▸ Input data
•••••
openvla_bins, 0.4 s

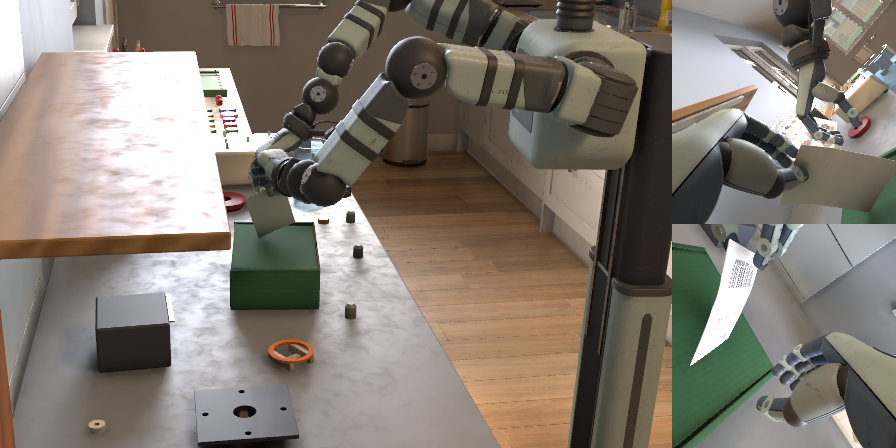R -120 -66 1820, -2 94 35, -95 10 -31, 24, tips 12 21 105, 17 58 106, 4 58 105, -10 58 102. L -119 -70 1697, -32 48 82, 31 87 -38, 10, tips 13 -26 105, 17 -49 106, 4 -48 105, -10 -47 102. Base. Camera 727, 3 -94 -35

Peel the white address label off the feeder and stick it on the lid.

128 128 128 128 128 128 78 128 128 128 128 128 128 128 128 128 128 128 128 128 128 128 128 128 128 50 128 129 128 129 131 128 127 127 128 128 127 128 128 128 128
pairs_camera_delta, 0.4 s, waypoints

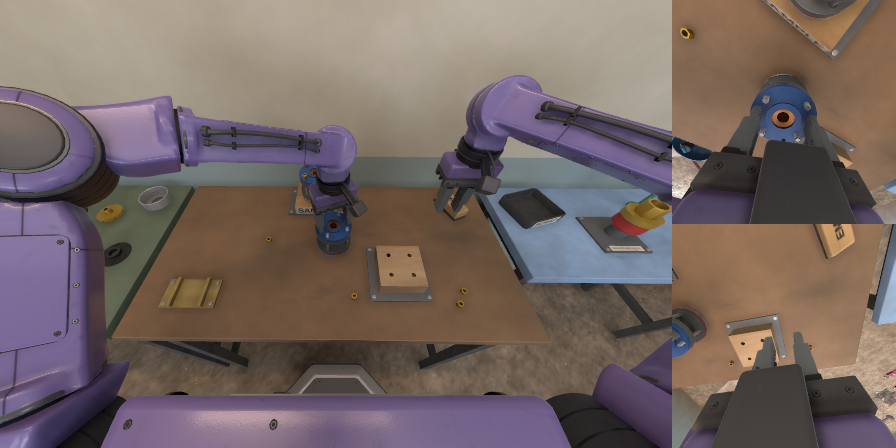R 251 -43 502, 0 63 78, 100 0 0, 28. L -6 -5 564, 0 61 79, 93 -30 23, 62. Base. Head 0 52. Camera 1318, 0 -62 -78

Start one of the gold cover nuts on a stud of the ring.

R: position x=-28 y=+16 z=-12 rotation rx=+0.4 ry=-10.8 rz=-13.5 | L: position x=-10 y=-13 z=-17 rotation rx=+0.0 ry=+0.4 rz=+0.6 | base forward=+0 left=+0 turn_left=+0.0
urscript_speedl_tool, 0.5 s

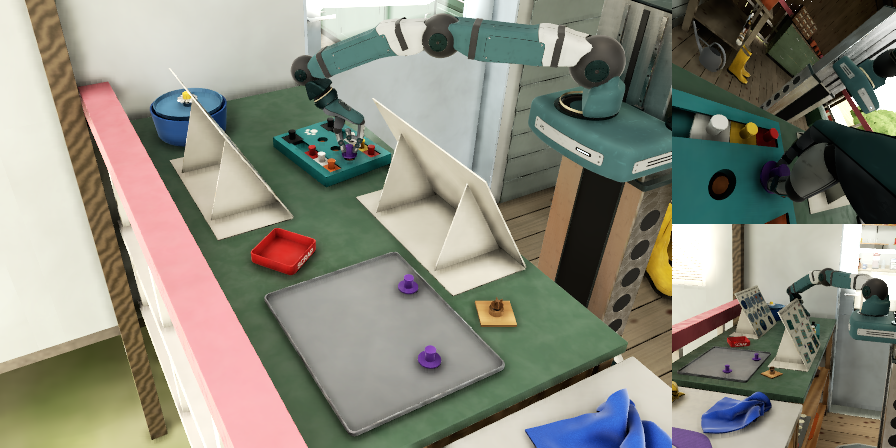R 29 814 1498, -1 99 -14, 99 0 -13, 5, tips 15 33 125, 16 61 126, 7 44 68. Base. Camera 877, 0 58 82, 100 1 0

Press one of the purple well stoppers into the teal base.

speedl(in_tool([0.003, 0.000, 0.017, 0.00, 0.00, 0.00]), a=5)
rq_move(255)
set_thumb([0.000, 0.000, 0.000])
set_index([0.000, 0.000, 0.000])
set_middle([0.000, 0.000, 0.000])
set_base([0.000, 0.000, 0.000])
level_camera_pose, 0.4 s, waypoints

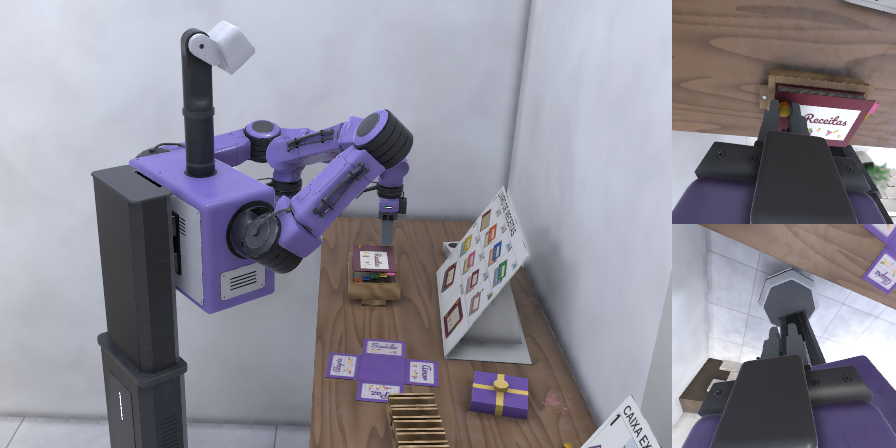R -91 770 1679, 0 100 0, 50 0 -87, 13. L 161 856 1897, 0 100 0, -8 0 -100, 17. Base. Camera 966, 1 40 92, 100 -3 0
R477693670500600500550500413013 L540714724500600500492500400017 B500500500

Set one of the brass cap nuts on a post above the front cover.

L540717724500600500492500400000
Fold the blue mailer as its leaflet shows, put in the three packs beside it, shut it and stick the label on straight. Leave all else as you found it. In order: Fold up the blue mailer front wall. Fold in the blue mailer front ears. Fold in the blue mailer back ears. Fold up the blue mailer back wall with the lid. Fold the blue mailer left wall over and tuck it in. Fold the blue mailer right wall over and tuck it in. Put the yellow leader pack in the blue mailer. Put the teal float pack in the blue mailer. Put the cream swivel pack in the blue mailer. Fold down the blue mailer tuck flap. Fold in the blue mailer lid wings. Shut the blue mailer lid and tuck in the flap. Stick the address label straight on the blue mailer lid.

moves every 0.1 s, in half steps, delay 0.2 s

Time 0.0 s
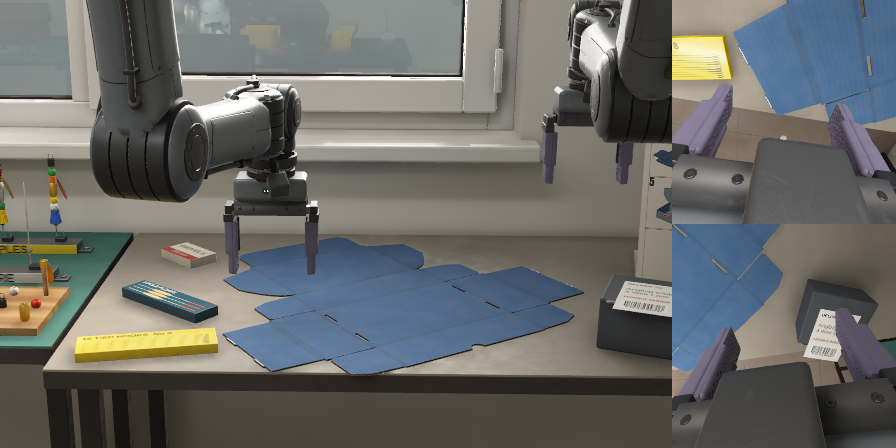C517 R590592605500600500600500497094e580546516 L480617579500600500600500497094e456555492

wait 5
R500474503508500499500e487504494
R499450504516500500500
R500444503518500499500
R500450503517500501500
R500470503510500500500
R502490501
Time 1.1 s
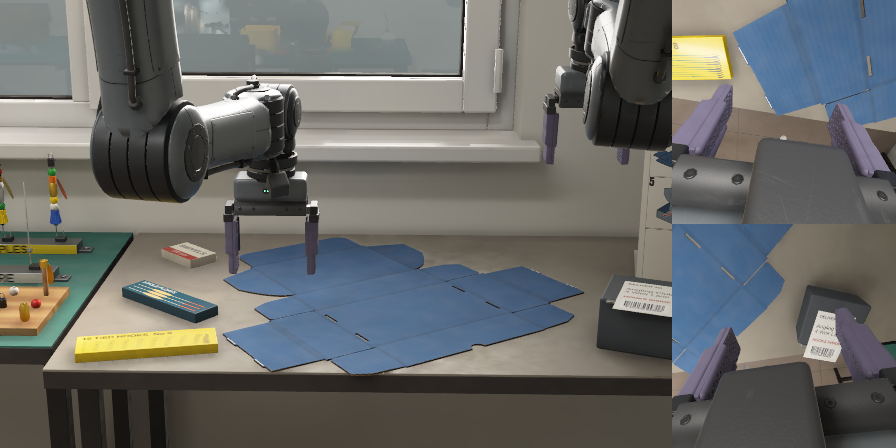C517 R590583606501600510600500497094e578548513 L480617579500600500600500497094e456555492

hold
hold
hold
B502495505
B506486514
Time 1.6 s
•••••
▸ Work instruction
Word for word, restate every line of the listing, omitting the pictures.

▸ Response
openvla_bins, 0.4 s

R -120 -66 1820, -2 94 35, -95 10 -31, 24, tips 12 21 105, 17 58 106, 4 58 105, -10 58 102. L -119 -70 1697, -32 48 82, 31 87 -38, 10, tips 13 -26 105, 17 -49 106, 4 -48 105, -10 -47 102. Base. Camera 727, 3 -94 -35

Peel the white address label off the feeder and stick it on the lid.

128 128 128 128 128 128 78 128 128 128 128 128 128 128 128 128 128 128 128 128 128 128 128 128 128 50 128 129 128 129 131 128 127 127 128 128 127 128 128 128 128
pairs_camera_delta, 0.4 s, waypoints

R 251 -43 502, 0 63 78, 100 0 0, 28. L -6 -5 564, 0 61 79, 93 -30 23, 62. Base. Head 0 52. Camera 1318, 0 -62 -78

Start one of the gold cover nuts on a stud of the ring.

R: position x=-28 y=+16 z=-12 rotation rx=+0.4 ry=-10.8 rz=-13.5 | L: position x=-10 y=-13 z=-17 rotation rx=+0.0 ry=+0.4 rz=+0.6 | base forward=+0 left=+0 turn_left=+0.0
urscript_speedl_tool, 0.5 s

R 29 814 1498, -1 99 -14, 99 0 -13, 5, tips 15 33 125, 16 61 126, 7 44 68. Base. Camera 877, 0 58 82, 100 1 0

Press one of the purple well stoppers into the teal base.

speedl(in_tool([0.003, 0.000, 0.017, 0.00, 0.00, 0.00]), a=5)
rq_move(255)
set_thumb([0.000, 0.000, 0.000])
set_index([0.000, 0.000, 0.000])
set_middle([0.000, 0.000, 0.000])
set_base([0.000, 0.000, 0.000])
level_camera_pose, 0.4 s, waypoints

R -91 770 1679, 0 100 0, 50 0 -87, 13. L 161 856 1897, 0 100 0, -8 0 -100, 17. Base. Camera 966, 1 40 92, 100 -3 0
R477693670500600500550500413013 L540714724500600500492500400017 B500500500

Set one of the brass cap nuts on a post above the front cover.

L540717724500600500492500400000
Fold the blue mailer as its leaflet shows, put in the three packs beside it, shut it and stick the label on straight. Leave all else as you found it. In order: Fold up the blue mailer front wall. Fold in the blue mailer front ears. Fold in the blue mailer back ears. Fold up the blue mailer back wall with the lid. Fold the blue mailer left wall over and tuck it in. Fold the blue mailer right wall over and tuck it in. Put the yellow leader pack in the blue mailer. Put the teal float pack in the blue mailer. Put the cream swivel pack in the blue mailer. Fold down the blue mailer tuck flap. Fold in the blue mailer lid wings. Shut the blue mailer lid and tuck in the flap. Stick the address label straight on the blue mailer lid.

moves every 0.1 s, in half steps, delay 0.2 s

Time 0.0 s
C517 R590592605500600500600500497094e580546516 L480617579500600500600500497094e456555492

wait 5
R500474503508500499500e487504494
R499450504516500500500
R500444503518500499500
R500450503517500501500
R500470503510500500500
R502490501
Time 1.1 s
C517 R590583606501600510600500497094e578548513 L480617579500600500600500497094e456555492

hold
hold
hold
B502495505
B506486514
Time 1.6 s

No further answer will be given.